Feds could restrict Pacific Ocean fishing over endangered orcas, NOAA letter says
SEATTLE—The National Oceanic and Atmospheric Administration (NOAA) is taking a fresh look at whether new fishing restrictions are needed to help prevent the extinction of endangered southern resident killer whales that frequent Puget Sound.
New evidence of the fish the whales depend on and the risk posed to orcas by depleted prey has caused the agency to write a letter of guidance to the Pacific Fishery Management Council, indicating the agency is examining whether new restrictions are needed—particularly on fisheries in the lower Columbia and Sacramento rivers and on fall-run chinook salmon in the Klamath River.
The council is one of eight regional entities across the nation that sets fishing seasons off the coasts of Washington, Oregon and California on a wide variety of species, including salmon.

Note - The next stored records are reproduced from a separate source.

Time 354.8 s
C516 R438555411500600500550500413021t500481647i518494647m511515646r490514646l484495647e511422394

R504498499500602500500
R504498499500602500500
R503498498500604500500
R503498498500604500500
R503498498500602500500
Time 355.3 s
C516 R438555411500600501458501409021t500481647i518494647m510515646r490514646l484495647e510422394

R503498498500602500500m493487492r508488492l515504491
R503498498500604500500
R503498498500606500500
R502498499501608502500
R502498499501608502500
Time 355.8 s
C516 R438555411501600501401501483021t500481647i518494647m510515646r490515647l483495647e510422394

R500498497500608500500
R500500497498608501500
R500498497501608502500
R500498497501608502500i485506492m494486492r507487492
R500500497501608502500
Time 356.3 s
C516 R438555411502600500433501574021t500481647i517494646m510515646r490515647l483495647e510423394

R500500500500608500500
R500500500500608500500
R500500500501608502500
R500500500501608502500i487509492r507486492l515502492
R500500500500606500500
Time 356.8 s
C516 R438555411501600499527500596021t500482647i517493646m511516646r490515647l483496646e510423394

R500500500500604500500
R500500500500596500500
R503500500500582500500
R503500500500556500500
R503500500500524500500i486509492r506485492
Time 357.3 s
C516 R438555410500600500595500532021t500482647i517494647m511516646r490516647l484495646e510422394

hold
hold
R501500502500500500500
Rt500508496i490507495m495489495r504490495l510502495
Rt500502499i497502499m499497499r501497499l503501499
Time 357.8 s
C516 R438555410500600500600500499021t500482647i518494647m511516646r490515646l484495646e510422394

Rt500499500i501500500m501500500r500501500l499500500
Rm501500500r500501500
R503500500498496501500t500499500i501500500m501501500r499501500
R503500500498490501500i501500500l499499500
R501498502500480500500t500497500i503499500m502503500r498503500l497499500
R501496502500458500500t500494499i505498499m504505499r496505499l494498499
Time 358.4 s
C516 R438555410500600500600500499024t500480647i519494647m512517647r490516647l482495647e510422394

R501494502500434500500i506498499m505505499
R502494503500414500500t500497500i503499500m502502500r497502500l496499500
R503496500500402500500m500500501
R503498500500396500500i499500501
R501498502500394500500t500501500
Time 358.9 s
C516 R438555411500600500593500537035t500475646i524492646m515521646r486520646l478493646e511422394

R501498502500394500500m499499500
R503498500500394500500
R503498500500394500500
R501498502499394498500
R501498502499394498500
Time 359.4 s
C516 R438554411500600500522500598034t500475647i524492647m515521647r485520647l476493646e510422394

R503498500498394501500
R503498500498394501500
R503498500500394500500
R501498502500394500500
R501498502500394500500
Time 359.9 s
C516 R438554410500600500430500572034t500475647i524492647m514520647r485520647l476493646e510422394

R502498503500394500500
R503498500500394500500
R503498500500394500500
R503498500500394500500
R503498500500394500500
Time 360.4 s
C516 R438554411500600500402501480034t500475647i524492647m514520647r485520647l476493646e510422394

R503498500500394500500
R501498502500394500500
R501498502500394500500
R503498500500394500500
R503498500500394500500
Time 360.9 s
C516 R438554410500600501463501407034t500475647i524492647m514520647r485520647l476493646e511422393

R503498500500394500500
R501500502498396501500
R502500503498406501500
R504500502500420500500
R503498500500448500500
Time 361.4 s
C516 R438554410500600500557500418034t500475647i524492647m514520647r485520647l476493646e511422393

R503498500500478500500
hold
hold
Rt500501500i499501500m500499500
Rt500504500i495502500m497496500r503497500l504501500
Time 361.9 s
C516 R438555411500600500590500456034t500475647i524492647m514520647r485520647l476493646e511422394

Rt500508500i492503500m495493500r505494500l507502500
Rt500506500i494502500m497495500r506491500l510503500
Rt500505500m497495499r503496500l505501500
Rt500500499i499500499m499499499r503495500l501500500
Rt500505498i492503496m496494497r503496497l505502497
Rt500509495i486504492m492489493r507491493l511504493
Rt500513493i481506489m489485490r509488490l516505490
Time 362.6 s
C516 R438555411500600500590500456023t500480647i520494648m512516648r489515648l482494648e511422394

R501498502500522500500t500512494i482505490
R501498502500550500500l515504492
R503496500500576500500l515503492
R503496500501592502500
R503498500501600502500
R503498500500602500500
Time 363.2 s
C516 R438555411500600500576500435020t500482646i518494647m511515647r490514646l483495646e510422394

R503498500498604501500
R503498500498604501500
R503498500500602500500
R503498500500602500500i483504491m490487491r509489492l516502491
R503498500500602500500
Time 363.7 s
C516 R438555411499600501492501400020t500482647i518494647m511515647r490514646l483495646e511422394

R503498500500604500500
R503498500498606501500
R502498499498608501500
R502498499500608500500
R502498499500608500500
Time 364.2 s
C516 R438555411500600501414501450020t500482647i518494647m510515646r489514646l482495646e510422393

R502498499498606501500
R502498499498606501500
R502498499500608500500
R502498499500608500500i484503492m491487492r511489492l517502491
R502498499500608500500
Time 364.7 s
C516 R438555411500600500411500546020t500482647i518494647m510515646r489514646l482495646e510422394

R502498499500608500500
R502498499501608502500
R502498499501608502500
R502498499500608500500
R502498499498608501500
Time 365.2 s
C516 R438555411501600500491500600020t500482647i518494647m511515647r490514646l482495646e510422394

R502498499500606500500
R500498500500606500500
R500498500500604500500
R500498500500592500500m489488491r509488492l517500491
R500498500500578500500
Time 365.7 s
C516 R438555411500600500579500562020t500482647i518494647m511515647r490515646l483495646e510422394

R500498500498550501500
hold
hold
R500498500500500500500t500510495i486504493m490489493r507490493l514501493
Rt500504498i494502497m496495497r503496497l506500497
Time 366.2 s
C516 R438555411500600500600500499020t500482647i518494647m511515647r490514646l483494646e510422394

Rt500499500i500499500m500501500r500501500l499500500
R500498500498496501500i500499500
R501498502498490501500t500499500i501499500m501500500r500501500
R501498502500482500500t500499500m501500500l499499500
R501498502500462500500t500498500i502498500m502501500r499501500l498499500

The agency in 2009 concluded fisheries did not jeopardize the survival and recovery of killer whales.
But since 2009, "a substantial amount of new information is available on SRKW and their prey," NOAA Regional Administrator Barry Thom wrote to Phil Anderson, chairman of the council, on Wednesday.
Therefore, the agency is going to initiate a new look at fisheries regulated by the council this year.
That process is intended to result in fishing that lessens the impact on prey targeted by the whales. Possibilities include restrictions in time and places when fishermen and whales most intersect, or season closures.